Some important facts about this new process:

  • The initial preregistration process window will be open from March 1 , 2020 through March 20, 2020, which begins one month earlier than previous cap seasons.
  • USCIS will conduct a random lottery of the registered candidates between March 20, 2020 and March 31, 2020.
  • Employers are limited to one registration per employee per year; duplicate registrations for the same candidate will be discarded.
  • USCIS will conduct the same “reverse” lottery as in 2019: first, a general lottery for 65,000 H-1Bs and then an additional lottery of 20,000 H-1Bs for candidates with graduate degrees from U.S. institutions. Conducting the general lottery first benefits those with U.S. graduate degrees by increasing the overall selection rate. Conversely, this hurts the chances of petitioning employers who sponsor applicants without U.S. graduate degrees.

After the lottery is conducted, USCIS plans to notify petitioning employers of selected candidates by March 31, 2020. USCIS may reserve a queue of unselected registrations to create a waiting list. If the H-1B cap limit is not met due to rejections, withdrawals, or untimely or abandoned filings, additional registrants from the waiting list may be notified of their selection. This process will continue until the H-1B quota has been met for 2020.

For lottery winners, petitioning employers will be granted a 90-day window to file complete H-1B petitions on behalf of the named candidates.

On balance, the new H-1B preregistration process should benefit employers.

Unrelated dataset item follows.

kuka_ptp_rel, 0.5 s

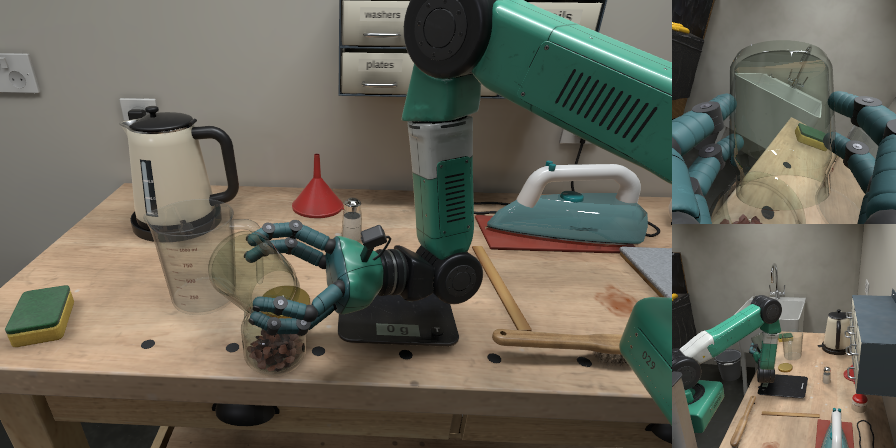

It will be less rigorous and less costly to enter a candidate in the H-1B lottery. Additionally, the new system should provide more timely notification of lottery results, which previously left many candidates waiting in limbo for months. On the other hand, the ease and low cost of preregistration may lead to flooding the system with more candidates than in previous years and reduce the overall lottery selection rate, which is already historically low.